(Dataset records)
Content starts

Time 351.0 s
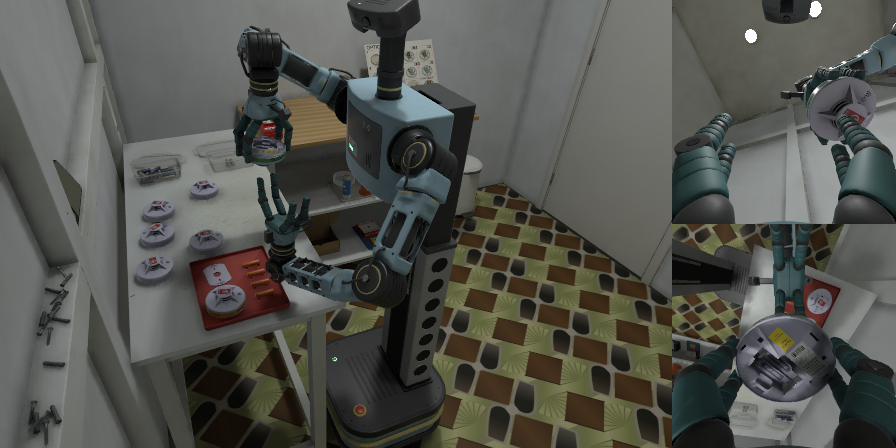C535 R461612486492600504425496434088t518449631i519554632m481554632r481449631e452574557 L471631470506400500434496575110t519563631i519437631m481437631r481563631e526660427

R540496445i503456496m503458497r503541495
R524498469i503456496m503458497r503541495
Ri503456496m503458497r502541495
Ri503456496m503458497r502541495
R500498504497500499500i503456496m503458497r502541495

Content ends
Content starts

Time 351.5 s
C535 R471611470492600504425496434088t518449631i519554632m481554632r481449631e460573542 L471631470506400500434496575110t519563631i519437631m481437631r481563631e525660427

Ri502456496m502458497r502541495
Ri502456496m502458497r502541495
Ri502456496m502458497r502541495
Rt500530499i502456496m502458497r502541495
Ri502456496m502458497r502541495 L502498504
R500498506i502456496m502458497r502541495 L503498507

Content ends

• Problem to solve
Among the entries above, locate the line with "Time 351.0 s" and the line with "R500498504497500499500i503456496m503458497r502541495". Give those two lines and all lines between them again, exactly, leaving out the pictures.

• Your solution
Time 351.0 s
C535 R461612486492600504425496434088t518449631i519554632m481554632r481449631e452574557 L471631470506400500434496575110t519563631i519437631m481437631r481563631e526660427

R540496445i503456496m503458497r503541495
R524498469i503456496m503458497r503541495
Ri503456496m503458497r502541495
Ri503456496m503458497r502541495
R500498504497500499500i503456496m503458497r502541495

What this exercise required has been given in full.